SURE-GB aims to build an automated service that identifies occupation-related under-representational, stereotypical, and algorithmic gender bias in machine translation, targeting English and French and lower resource languages, i.e., Greek. The proposed method involves creating a curated knowledge graph that a) encodes standardised knowledge and data for occupations (based on data and hierarchies from EU-LFS, the ESS, and the International Classification of Occupations-ISCO), b) incorporates statistics for occupation-related gendered language usage derived from linguistic corpora. Our goal is to develop a ready-to-use machine learning toolkit, that utilises the above knowledge to detect and categorise gender biases for: a) providing actionable recommendations for improvement, b) establishing guidelines for unbiased language translation, and c) raising awareness of gender biases in machine translation systems.

System Overview

Alt text

Step 1: Extract Occupations

Script name: occ_models.py

This script provides functionality to extract and identify occupations mentioned in a given text using two methods:

  1. Local Model (HF_Model) – Uses a Hugging Face model to find occupations in the input text.
  2. AWS Model (find_occupations_aws) – Leverages an AWS Bedrock model to achieve the same.

Both methods analyze the input text and return any detected occupation titles along with brief definitions. The script is useful for tasks where you need to extract profession-related information from raw text.

Setup

Dependencies

  • transformers
  • boto3

Install via:

pip install transformers boto3

Usage

  1. Local Model:

    from occ_models import HF_Model
    model = HF_Model(hf_path)
    model.find_occupations(text)
  2. AWS Model:

    from occ_models import find_occupations_aws
    find_occupations_aws(text, hf_path, aws_model_id)

For the aws the hf path is required to ensure proper tokenization.

Make sure to set your AWS credentials in the environment before using the AWS model:

os.environ['aws_access_key_id'] = 'your_access_key'
os.environ['aws_secret_access_key'] = 'your_secret_key'

Step 2: Connect to SURE-GB KG

Description of Knowledge Class:

The Knowledge class is designed to facilitate the handling of occupational definitions and their retrieval from a dataset based on the International Standard Classification of Occupations (ISCO-08). It primarily interacts with a CSV file containing occupational data and provides methods to search for and retrieve occupation descriptions.

Key Methods:

  1. __init__(self, filename, column):

    • Initializes the class by reading a CSV file (specified by filename) that contains occupational information, using a specified column to retrieve the text data.
    • The CSV file is loaded into a pandas DataFrame, and the values from the selected column are used to create a searchable index via the Search class for efficient retrieval of occupation descriptions.
  2. connect(self, descr, top_k=5):

    • Searches the indexed occupational descriptions for the input descr (a description), returning the top k results (default is 5).
    • Utilizes the Search class to perform the search and returns the most relevant occupational matches.
  3. describe_occ(self, index):

    • Given an index (row number), this method retrieves and formats the detailed information of an occupation from the CSV file.
    • The details include the occupational level, ISCO 08 code, English title, and definition, formatted as a multi-line string.
  4. describe_occ_dict(self, index):

    • Similar to describe_occ(), but instead of returning a formatted string, it returns the occupation details in a dictionary format.
    • The dictionary contains keys such as "level", "title EN", "definition", and "ISCO 08 Code" for easy access and further manipulation.

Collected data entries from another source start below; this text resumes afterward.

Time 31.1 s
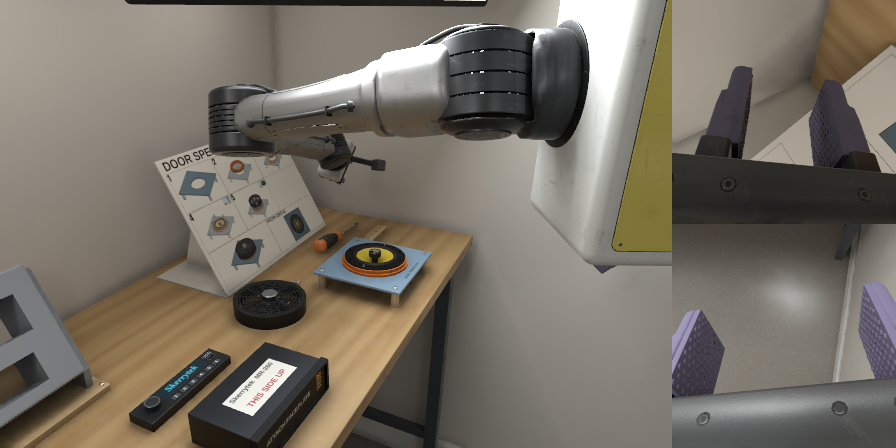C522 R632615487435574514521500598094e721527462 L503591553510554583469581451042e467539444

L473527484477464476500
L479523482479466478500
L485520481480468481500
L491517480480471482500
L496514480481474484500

This class allows for efficient search and retrieval of occupational definitions, making it useful for tasks such as analyzing occupation data or mapping occupations to gender biases in various studies.

Step 3: Find Gender

Input Texts:

Here’s an explanation of the code you provided, broken down to help understand the steps and how to use it:

Overview

This Python script uses machine learning models and natural language processing (NLP) to:

  1. Extract occupations mentioned in text.
  2. Identify the gender associated with those occupations.
  3. Align corresponding words between different translations of the same text, and detect shifts in gender representation.

Libraries and Modules

  • HF_Model, find_occupations_aws: Used to identify occupations in the provided text.
  • extract_occupations_from_resp, Knowledge: Utility functions to process LLM responses and work with an occupation database.
  • gender: Module that handles gender identification.
  • transformers (BERT): Tokenization and alignment of words using the BERT multilingual model.

Steps Breakdown

Input Texts:

You have three pieces of text representing the same content in three languages:

  • English (source text): "A lawyer and a butcher."
  • Greek (target text): "Ένας δικηγόρος και ένας χασάπης."
  • French: An additional text for potential future use (commented out).

Setting Up the NLP Pipeline:

  1. Create Language Models: Instantiate objects for English, Greek, and French language processing using custom NLP models (el, en, and fr).
  2. Load Occupation Knowledge Base: The Knowledge object is created using a CSV file containing occupation definitions (ISCO-08-EN.csv).

Core Function: extract_occupations_and_gender()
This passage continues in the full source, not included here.